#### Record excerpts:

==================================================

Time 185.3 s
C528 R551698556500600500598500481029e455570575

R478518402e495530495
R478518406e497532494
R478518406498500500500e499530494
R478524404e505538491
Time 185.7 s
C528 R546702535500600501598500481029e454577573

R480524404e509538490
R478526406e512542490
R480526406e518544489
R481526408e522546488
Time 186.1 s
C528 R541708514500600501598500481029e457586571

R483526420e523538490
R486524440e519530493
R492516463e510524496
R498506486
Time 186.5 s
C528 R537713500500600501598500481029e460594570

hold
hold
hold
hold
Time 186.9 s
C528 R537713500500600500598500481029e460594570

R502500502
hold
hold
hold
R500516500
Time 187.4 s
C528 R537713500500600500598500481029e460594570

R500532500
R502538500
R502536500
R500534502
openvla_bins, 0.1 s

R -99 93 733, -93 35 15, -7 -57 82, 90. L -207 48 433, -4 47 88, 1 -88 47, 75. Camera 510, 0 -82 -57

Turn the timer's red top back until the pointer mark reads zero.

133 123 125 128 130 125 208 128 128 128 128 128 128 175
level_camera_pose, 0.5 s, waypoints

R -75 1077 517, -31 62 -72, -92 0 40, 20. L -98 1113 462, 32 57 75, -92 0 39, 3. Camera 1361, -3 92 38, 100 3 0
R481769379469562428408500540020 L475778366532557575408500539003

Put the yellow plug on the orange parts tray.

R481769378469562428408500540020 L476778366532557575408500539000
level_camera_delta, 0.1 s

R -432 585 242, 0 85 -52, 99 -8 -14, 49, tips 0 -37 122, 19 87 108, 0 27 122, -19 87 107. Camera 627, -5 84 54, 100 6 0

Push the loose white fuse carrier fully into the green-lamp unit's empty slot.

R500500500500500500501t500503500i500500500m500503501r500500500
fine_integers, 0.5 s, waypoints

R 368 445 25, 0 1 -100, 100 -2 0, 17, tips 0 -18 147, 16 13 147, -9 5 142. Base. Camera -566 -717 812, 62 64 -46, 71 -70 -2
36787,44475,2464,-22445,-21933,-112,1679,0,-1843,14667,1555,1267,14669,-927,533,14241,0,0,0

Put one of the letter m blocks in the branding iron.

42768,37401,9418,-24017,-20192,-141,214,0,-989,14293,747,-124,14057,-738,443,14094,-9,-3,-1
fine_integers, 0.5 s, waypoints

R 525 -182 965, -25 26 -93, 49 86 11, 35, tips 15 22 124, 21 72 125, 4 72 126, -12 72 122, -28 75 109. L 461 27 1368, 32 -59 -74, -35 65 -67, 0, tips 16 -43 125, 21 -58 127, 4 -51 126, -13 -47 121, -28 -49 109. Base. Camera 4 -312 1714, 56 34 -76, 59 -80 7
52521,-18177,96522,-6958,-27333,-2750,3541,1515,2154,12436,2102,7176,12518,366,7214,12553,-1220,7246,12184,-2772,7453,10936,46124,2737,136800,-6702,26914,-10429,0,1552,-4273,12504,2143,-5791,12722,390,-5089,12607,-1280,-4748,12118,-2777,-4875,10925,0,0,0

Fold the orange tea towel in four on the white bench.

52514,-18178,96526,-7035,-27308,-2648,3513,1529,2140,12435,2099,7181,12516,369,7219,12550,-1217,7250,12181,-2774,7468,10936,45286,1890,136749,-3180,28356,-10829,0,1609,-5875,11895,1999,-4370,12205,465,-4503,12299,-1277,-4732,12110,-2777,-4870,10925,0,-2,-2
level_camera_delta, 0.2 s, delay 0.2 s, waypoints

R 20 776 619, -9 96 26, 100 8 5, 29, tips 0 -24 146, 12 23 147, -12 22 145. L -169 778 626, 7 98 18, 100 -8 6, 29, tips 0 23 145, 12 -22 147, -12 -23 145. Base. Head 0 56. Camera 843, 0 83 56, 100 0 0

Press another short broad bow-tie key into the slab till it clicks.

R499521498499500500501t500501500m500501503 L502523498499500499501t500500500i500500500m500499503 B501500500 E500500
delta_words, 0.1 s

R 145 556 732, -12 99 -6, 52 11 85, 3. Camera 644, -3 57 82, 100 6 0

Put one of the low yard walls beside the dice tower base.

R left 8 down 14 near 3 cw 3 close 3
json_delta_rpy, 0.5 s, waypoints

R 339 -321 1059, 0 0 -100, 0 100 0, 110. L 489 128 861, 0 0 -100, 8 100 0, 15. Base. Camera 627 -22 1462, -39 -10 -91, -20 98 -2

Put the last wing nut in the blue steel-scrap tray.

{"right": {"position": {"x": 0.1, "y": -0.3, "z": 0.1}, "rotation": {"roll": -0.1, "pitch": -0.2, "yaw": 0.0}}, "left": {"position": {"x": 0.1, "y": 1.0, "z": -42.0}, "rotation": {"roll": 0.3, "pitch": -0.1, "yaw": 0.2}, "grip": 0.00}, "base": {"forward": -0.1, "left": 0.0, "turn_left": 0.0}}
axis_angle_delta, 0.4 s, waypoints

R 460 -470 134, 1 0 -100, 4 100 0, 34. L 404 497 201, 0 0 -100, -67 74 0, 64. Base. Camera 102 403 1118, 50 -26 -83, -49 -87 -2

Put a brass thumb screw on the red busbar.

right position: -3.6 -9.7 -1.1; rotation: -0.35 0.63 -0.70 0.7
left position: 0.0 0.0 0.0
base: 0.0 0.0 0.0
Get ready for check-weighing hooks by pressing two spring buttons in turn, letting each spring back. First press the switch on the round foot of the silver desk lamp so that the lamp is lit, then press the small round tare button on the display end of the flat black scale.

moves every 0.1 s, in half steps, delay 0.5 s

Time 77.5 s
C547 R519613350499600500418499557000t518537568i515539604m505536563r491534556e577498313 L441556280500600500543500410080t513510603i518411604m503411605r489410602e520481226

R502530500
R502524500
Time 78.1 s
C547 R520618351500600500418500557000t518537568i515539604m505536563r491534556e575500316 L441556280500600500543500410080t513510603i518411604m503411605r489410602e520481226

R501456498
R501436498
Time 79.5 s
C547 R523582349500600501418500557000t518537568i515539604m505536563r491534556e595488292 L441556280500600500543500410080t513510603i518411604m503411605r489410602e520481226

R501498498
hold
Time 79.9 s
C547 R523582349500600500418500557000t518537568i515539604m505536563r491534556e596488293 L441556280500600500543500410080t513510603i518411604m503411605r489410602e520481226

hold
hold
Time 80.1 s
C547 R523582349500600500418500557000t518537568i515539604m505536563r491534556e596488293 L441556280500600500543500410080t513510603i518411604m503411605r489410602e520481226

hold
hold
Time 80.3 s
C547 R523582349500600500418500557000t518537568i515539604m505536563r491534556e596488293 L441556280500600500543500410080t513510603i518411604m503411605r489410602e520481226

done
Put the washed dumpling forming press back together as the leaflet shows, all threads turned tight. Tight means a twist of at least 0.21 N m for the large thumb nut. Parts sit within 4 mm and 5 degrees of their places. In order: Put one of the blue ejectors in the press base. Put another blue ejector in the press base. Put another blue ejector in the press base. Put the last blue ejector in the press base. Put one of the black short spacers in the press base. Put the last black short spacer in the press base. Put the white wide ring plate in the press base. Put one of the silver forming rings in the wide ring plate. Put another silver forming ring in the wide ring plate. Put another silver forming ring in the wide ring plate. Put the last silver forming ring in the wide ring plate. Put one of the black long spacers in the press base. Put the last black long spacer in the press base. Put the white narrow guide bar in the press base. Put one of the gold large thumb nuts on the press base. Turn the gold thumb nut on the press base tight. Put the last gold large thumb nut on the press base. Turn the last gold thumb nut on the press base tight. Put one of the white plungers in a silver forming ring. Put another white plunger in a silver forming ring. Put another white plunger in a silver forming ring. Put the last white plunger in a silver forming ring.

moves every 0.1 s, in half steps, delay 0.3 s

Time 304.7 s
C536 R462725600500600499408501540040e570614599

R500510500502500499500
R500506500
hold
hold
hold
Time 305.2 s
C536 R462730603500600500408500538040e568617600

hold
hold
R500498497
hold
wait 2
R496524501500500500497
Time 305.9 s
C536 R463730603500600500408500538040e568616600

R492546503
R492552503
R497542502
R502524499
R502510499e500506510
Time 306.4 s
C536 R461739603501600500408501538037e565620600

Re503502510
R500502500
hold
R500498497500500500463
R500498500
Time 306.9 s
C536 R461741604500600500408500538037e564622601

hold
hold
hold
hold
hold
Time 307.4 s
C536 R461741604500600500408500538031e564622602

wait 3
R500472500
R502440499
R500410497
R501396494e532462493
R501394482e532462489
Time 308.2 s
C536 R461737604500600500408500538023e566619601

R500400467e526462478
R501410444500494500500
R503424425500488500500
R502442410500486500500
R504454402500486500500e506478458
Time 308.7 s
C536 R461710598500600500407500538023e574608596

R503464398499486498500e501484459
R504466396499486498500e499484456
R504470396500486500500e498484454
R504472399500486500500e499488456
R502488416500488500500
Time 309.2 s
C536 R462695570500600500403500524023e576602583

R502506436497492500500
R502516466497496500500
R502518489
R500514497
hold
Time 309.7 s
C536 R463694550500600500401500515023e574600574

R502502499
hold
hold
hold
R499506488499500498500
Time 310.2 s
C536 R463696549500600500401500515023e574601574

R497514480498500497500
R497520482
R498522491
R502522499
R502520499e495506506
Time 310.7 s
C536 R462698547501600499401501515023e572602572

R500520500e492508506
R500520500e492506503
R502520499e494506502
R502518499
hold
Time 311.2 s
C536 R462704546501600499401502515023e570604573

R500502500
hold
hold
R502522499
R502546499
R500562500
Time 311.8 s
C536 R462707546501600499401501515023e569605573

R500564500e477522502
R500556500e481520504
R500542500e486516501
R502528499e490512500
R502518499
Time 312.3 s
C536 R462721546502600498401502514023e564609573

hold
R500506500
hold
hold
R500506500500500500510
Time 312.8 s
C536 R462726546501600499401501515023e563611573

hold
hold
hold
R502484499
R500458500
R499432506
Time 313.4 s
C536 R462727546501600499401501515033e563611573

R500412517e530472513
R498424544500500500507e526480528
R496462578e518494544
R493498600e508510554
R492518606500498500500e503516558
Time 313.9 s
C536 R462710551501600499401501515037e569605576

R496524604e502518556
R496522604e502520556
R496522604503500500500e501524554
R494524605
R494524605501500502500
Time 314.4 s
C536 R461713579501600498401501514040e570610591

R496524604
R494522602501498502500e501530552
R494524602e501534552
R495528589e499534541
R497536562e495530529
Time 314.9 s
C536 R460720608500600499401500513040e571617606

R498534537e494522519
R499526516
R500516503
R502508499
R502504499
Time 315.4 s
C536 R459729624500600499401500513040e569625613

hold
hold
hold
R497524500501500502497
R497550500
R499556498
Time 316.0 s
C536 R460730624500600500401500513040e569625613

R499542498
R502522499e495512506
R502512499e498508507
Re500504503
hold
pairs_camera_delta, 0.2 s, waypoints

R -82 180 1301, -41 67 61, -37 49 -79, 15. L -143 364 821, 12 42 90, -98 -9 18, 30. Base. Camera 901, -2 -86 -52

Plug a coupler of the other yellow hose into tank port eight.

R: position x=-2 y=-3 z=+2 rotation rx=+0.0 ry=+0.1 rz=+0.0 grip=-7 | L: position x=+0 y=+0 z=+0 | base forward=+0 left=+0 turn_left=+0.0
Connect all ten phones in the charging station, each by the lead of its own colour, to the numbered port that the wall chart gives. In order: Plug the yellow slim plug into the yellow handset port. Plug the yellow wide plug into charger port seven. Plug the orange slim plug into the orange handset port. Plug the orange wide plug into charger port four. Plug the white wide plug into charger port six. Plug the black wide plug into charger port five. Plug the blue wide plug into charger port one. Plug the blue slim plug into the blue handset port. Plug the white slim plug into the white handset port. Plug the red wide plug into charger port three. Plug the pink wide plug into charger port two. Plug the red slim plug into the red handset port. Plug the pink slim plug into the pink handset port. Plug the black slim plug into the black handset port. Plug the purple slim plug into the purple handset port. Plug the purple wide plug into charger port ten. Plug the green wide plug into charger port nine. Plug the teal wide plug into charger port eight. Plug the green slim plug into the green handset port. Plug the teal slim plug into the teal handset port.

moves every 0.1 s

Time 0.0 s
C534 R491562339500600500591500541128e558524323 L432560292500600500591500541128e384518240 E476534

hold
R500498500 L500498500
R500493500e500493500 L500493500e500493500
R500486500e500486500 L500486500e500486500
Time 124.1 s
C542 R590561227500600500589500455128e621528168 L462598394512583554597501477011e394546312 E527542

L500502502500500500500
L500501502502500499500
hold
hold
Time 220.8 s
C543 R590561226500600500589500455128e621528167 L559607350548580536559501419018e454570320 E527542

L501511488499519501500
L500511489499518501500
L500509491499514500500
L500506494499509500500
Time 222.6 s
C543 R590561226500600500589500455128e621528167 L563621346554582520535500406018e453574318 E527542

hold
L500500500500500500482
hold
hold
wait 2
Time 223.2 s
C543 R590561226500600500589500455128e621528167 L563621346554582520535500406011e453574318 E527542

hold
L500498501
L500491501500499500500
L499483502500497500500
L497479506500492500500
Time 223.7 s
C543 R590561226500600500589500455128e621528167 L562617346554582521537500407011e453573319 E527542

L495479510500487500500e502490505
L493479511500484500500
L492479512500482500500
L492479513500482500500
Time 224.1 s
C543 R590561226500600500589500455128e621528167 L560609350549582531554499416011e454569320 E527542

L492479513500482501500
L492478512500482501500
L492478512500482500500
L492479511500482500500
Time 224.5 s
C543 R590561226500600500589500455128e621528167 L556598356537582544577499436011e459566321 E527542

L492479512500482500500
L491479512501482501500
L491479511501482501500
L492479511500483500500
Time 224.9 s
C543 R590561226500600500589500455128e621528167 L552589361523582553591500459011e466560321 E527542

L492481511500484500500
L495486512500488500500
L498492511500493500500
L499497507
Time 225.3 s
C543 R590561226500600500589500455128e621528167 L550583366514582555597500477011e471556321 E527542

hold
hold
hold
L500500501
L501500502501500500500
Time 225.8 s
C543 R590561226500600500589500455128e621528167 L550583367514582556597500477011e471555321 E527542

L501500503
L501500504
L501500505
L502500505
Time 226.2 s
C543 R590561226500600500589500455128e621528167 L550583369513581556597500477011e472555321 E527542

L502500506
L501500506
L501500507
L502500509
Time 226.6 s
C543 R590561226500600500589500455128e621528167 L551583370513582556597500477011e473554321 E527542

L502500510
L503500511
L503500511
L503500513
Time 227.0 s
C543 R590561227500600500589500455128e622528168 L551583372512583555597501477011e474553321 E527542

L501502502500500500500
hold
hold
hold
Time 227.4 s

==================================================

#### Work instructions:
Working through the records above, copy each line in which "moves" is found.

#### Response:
moves every 0.1 s, in half steps, delay 0.5 s
moves every 0.1 s, in half steps, delay 0.3 s
moves every 0.1 s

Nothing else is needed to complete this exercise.